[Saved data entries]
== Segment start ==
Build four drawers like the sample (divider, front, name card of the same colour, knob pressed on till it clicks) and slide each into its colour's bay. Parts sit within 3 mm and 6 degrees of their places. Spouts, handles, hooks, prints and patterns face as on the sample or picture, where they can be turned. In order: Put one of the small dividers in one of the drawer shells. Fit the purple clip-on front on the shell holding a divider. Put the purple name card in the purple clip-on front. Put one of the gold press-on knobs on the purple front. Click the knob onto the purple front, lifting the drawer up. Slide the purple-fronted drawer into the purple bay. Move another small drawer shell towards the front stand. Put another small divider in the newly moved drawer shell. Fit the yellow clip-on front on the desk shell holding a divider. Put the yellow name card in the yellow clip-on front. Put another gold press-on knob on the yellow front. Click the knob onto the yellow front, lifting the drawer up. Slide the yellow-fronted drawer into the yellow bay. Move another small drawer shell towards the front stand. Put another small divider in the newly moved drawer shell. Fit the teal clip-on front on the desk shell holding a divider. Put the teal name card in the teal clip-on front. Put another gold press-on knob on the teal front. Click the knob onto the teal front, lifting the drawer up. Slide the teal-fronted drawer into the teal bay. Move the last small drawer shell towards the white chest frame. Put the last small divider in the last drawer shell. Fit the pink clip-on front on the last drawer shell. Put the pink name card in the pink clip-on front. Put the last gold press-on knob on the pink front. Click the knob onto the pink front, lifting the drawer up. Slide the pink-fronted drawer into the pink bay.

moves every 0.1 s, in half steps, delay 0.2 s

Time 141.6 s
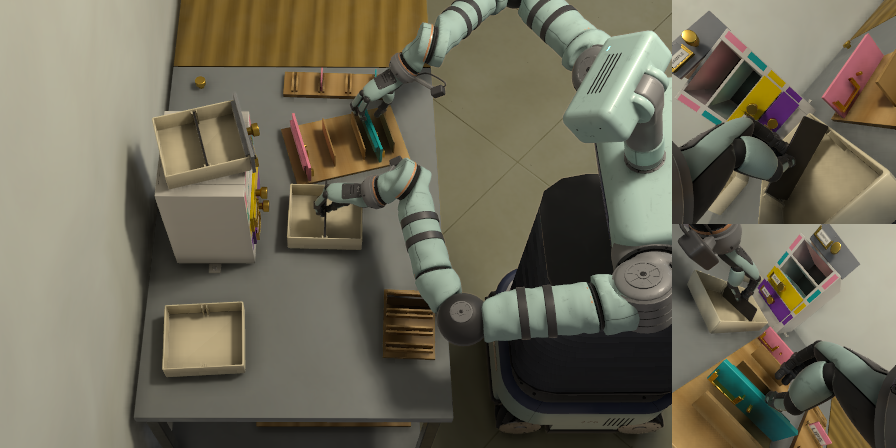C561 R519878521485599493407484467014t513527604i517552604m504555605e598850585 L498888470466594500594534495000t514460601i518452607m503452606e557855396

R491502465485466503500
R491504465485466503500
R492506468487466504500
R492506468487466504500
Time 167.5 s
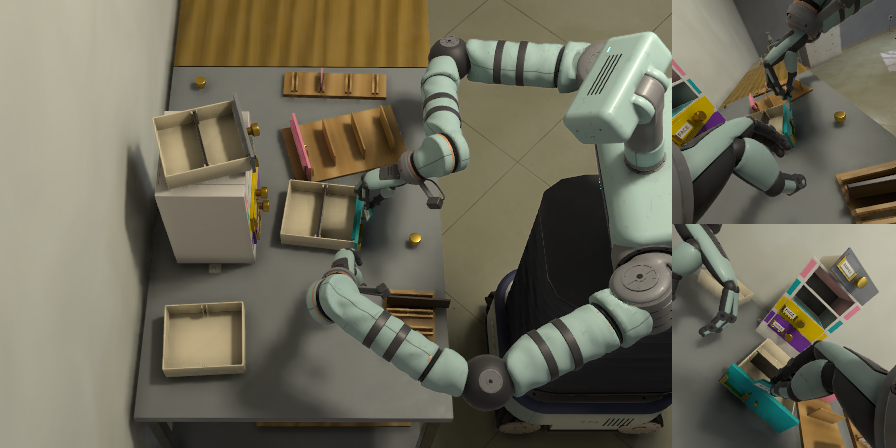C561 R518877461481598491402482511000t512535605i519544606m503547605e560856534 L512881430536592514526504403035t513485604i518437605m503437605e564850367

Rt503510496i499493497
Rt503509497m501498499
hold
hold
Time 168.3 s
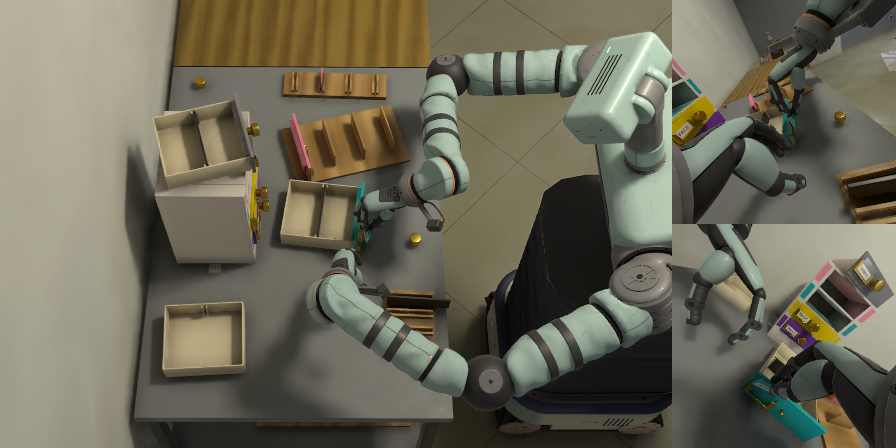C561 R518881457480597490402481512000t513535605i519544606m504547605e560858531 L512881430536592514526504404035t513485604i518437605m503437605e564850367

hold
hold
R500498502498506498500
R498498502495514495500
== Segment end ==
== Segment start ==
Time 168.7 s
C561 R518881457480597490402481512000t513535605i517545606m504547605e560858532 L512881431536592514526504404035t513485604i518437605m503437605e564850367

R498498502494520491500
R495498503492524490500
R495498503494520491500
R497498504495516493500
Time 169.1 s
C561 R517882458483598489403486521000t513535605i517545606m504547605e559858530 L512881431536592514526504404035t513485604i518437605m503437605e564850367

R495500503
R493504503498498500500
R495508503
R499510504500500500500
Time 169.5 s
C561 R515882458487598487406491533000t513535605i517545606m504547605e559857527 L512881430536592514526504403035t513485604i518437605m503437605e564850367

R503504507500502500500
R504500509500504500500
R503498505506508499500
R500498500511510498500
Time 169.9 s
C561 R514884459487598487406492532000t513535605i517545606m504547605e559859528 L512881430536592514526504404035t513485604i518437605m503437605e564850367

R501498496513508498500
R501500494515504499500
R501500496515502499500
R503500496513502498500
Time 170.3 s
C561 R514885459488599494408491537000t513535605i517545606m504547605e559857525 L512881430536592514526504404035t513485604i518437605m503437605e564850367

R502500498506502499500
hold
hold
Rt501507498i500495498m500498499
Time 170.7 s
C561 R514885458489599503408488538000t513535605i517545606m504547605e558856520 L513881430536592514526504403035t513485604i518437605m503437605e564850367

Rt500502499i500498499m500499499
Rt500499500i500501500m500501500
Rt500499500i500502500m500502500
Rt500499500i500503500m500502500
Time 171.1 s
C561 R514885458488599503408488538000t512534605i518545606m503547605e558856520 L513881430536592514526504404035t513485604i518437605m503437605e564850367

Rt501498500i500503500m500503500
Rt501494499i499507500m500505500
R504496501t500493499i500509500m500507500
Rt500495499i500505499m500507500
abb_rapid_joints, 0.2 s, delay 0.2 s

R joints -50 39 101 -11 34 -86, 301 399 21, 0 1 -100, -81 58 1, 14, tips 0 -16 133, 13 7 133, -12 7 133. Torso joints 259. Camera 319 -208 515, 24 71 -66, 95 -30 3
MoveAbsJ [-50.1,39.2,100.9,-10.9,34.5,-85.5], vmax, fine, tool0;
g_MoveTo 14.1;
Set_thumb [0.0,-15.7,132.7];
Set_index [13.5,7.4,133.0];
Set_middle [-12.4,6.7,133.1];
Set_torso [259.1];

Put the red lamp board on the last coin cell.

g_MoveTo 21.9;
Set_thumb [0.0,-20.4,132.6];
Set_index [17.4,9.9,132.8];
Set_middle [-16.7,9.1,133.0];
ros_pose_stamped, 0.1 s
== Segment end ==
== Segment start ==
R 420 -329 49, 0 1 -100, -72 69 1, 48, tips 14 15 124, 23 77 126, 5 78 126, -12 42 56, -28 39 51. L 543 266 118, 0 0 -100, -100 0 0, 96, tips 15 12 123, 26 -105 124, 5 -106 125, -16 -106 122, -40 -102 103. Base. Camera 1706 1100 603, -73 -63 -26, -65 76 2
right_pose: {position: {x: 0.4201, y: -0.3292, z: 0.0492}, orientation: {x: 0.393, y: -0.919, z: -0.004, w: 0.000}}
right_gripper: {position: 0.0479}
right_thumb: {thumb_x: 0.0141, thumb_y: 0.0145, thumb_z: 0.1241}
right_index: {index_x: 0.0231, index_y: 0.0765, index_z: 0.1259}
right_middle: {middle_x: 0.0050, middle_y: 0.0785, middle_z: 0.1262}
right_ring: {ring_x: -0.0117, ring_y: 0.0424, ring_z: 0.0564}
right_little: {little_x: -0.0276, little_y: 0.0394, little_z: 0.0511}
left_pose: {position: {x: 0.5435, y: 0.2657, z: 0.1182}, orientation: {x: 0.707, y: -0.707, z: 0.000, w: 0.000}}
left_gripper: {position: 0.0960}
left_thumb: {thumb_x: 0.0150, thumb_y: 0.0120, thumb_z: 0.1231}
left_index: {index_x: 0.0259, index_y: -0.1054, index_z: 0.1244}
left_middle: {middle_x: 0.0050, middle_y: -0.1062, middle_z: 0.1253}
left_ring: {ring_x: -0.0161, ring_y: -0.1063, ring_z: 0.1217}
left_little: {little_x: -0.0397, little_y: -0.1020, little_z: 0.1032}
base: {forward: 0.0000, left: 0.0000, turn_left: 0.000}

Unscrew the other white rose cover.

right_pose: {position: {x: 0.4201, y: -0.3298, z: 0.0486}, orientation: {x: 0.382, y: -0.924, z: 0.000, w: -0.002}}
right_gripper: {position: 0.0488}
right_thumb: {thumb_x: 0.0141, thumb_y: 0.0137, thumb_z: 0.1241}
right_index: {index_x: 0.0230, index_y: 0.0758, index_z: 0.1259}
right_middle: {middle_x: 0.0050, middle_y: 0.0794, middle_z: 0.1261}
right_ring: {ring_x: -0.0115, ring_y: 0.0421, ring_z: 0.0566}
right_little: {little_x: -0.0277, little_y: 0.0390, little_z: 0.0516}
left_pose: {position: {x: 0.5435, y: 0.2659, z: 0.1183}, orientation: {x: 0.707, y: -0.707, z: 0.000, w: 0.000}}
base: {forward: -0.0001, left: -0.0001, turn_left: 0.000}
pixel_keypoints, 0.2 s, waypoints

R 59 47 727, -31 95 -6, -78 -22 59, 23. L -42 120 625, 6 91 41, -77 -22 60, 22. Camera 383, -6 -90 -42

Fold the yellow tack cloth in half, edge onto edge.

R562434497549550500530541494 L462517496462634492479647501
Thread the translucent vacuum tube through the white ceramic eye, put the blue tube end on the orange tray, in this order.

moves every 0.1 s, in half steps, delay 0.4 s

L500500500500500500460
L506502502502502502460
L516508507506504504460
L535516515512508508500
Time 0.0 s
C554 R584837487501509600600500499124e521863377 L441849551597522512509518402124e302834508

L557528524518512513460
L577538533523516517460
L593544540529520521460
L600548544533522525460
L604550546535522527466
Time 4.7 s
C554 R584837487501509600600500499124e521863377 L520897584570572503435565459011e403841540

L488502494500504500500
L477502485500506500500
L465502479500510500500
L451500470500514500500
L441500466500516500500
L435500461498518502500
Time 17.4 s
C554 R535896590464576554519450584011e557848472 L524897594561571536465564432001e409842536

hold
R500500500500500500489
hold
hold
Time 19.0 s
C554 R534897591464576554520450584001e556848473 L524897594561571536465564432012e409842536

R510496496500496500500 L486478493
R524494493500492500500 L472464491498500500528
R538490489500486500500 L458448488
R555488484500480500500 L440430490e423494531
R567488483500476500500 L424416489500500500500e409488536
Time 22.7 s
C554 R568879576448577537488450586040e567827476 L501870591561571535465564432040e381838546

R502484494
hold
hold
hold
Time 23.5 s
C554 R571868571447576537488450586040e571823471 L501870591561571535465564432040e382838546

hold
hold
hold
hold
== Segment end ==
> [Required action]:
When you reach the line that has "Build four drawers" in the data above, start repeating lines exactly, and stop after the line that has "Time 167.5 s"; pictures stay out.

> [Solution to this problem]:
Build four drawers like the sample (divider, front, name card of the same colour, knob pressed on till it clicks) and slide each into its colour's bay. Parts sit within 3 mm and 6 degrees of their places. Spouts, handles, hooks, prints and patterns face as on the sample or picture, where they can be turned. In order: Put one of the small dividers in one of the drawer shells. Fit the purple clip-on front on the shell holding a divider. Put the purple name card in the purple clip-on front. Put one of the gold press-on knobs on the purple front. Click the knob onto the purple front, lifting the drawer up. Slide the purple-fronted drawer into the purple bay. Move another small drawer shell towards the front stand. Put another small divider in the newly moved drawer shell. Fit the yellow clip-on front on the desk shell holding a divider. Put the yellow name card in the yellow clip-on front. Put another gold press-on knob on the yellow front. Click the knob onto the yellow front, lifting the drawer up. Slide the yellow-fronted drawer into the yellow bay. Move another small drawer shell towards the front stand. Put another small divider in the newly moved drawer shell. Fit the teal clip-on front on the desk shell holding a divider. Put the teal name card in the teal clip-on front. Put another gold press-on knob on the teal front. Click the knob onto the teal front, lifting the drawer up. Slide the teal-fronted drawer into the teal bay. Move the last small drawer shell towards the white chest frame. Put the last small divider in the last drawer shell. Fit the pink clip-on front on the last drawer shell. Put the pink name card in the pink clip-on front. Put the last gold press-on knob on the pink front. Click the knob onto the pink front, lifting the drawer up. Slide the pink-fronted drawer into the pink bay.

moves every 0.1 s, in half steps, delay 0.2 s

Time 141.6 s
C561 R519878521485599493407484467014t513527604i517552604m504555605e598850585 L498888470466594500594534495000t514460601i518452607m503452606e557855396

R491502465485466503500
R491504465485466503500
R492506468487466504500
R492506468487466504500
Time 167.5 s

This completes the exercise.